You may be surprised to learn that many scientists, especially those in the foot soldier ranks, are blissfully ignorant of the foundations of Science and its position in philosophical discourse. They are well trained (like soldiers) in the tools of their trade and use the scientific method to great effect to understand and explain the nature of reality, but they are only as well informed as lay people about the origins and philosophy of Science. To use a simile, a footballer can be a great player without the faintest knowledge of the origins or evolution of the game. To me, however, it’s a bit like going to church because you like the singing but not being bothered about all the stuff about god. It’s a castle-in-the-air position; you have no idea what’s supporting you or why the rules of the game are what they are. This explains why there are a fair number of scientists who can, apparently paradoxically, believe in god, the creation, doubt the law of evolution and lots of unscientific things; science is just a job they leave at the office. Scientists on the other hand have, by definition, to understand the origins and nature of Science and are politically and philosophically committed to Science. You won’t find (m)any creationists here, only agnostics and atheists, the prime example of which is the Arch-Atheist Richard Dawkins. I read Dawkins’ the ‘Selfish Gene’ when I was at school and consider it one of my seminal influences. I also place myself in the ranks behind Dawkins in the battle against anti-science. However, Dawkins is very anti-organics as he considers it anti-science while I am clearly pro organics and pro Science. How can this be? Yet another contradiction! The answer, I believe, lies beyond the limits of science in ethics. Ethics is also where my disagreement with Joel, and the relationship between organics and science is resolved. However, first I need to lay a (very thin) foundation on which to advance my arguments, or to continue the religious metaphor make sure we are all singing from the same hymn book.
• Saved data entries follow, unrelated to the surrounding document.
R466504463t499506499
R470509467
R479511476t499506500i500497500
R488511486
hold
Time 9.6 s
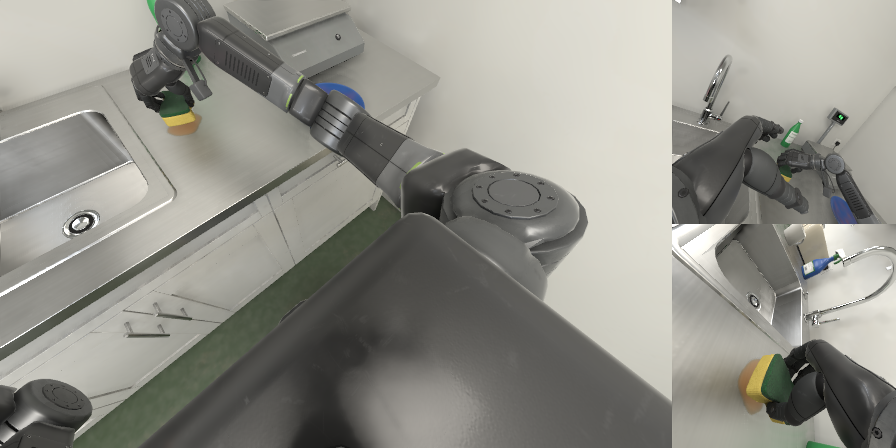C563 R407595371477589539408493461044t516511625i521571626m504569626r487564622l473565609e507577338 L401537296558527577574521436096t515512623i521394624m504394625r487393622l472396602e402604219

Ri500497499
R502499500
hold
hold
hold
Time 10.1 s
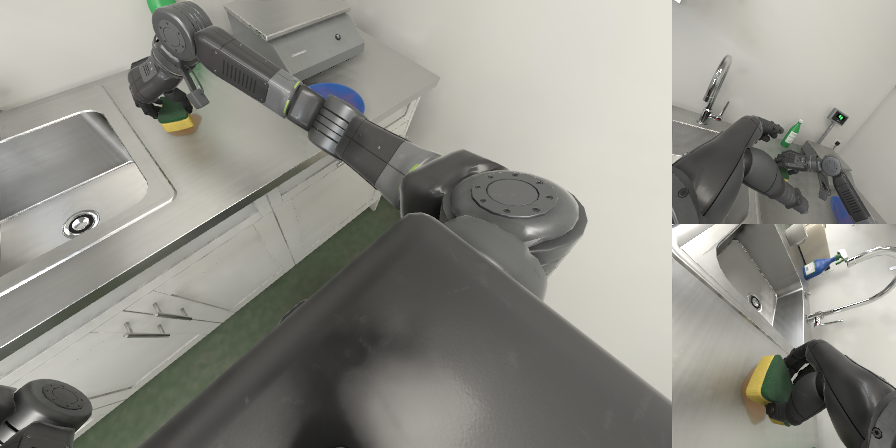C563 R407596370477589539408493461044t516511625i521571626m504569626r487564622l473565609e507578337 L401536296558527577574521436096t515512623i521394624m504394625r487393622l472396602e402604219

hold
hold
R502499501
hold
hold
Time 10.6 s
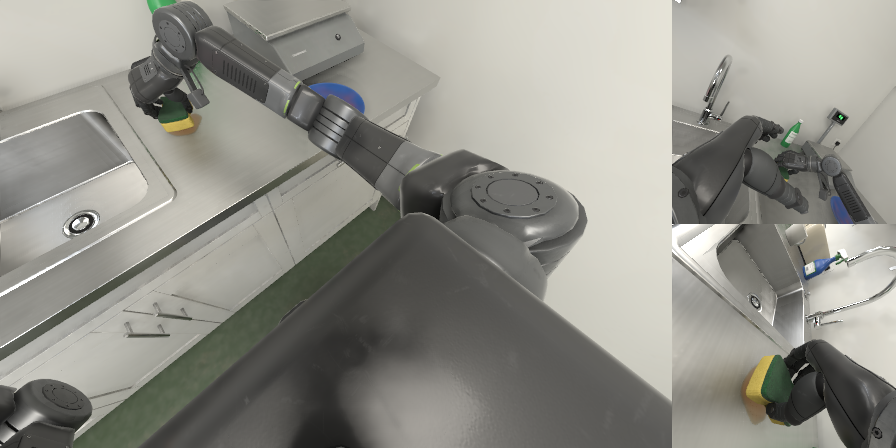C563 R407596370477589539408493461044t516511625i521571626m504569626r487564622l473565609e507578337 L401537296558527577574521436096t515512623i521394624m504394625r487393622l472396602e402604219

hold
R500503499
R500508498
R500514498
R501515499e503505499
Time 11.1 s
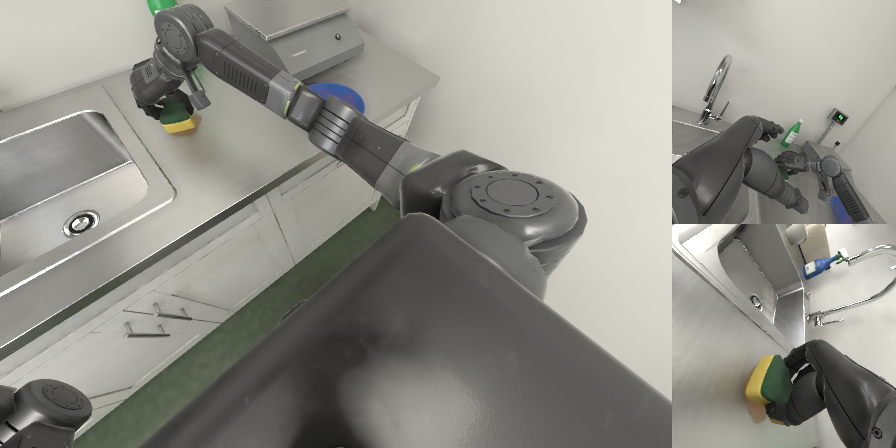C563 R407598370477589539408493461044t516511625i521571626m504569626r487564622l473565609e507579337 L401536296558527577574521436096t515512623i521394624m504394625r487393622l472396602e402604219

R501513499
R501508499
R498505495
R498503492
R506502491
First, up we need an explanation of what Science is. However, you may be further surprised to hear that this is still a contentious issue, so please, don’t take this as the last word. It is also a bare bones explanation, most of the supporting argument is left out, and some very crude simplifications have been made for the sake of brevity.
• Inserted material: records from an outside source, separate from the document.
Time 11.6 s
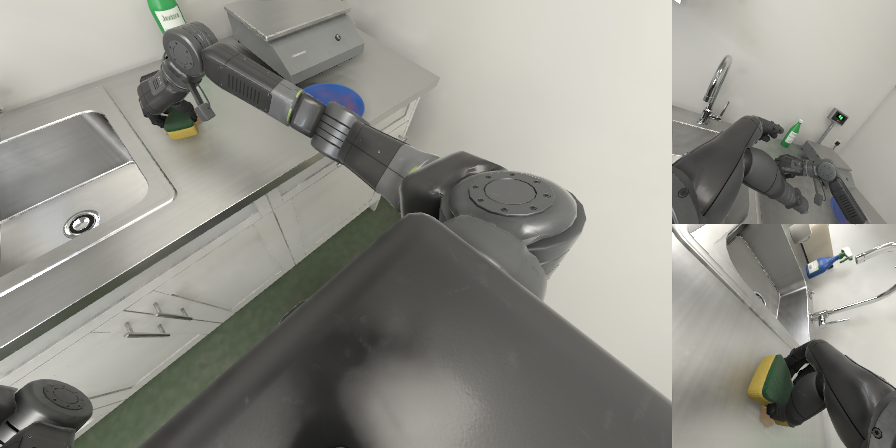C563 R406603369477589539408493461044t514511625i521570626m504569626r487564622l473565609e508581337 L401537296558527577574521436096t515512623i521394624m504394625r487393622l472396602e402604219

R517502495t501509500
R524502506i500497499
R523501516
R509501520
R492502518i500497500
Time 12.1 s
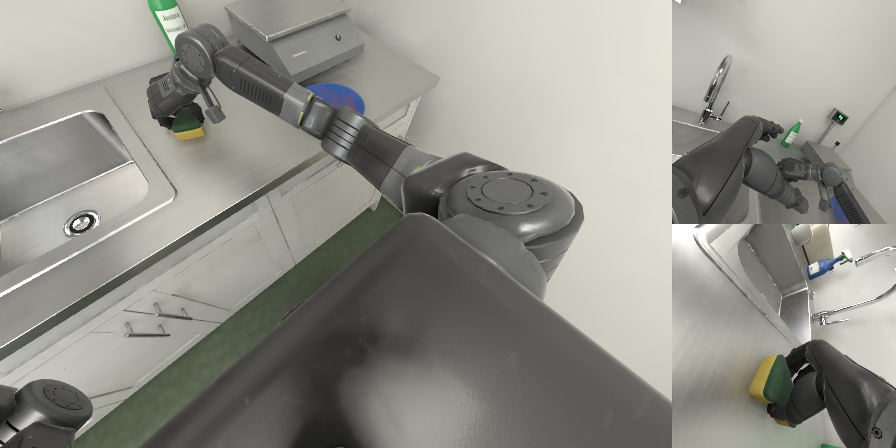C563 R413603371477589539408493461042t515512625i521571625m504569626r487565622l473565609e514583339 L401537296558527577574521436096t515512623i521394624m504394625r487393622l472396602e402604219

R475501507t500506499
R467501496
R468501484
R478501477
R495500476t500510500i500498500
Starting with the basics: Science is a fundamentally novel method of determining the nature of reality. Its origins are in ‘The Age of Enlightenment’, a period of immense upheaval in European and American philosophy in the eighteenth century. The very name Enlightenment refers to this new method of determining knowledge. Before this time, there was no Science or science at all. To take a very aloof Scientific perspective, before the Enlightenment there was only ignorance, the antonym of enlightenment. I say this as a provocative indication of the intellectual and philosophical stakes at play around these issues. So if Science is a novel means of determining the nature of reality how does it differ from what went before? René Descartes, who lived in the 17th century, is perhaps the most well known example of the pre-Science approach. He argued that the nature of reality could be ascertained by logical deduction from first principles. The most famous examples of which are ‘I think therefore I am’ and his proof of the existence of god, both of which are now considered patently and philosophically wrong. To put it crudely, the non-scientific approach tries to work out the nature of reality by thinking really, really hard. The problem here is there are no good reasons to believe that the human brain can actually achieve this, and lots of reasons why it cannot.
This finds us in a kind of tautology. If you are living in pre-enlightenment times you consider yourself to of been designed by god, in his image, and as god created the universe and everything in it, then there should be a fair chance if you are really smart you can figure out the nature of reality by thinking really hard. However, if you’re a Scientist then human beings are a product of evolution, adapted to fit into the ecosystem of the African savannah (the fit of ‘survival of the fittest’ is fit as in jigsaw, not as in athletic). The fact that we can do many things evolution did not adapt us for, e.g., mathematics, is quite stunning and indicates that the universe has some quite amazing ‘laws’ of physics, computation and information that allows our brains to do things they never evolved to do. However, it is very strong evidence that just thinking really hard about something is almost guaranteed to produce an incorrect result, or at least something that might of worked on the African plains.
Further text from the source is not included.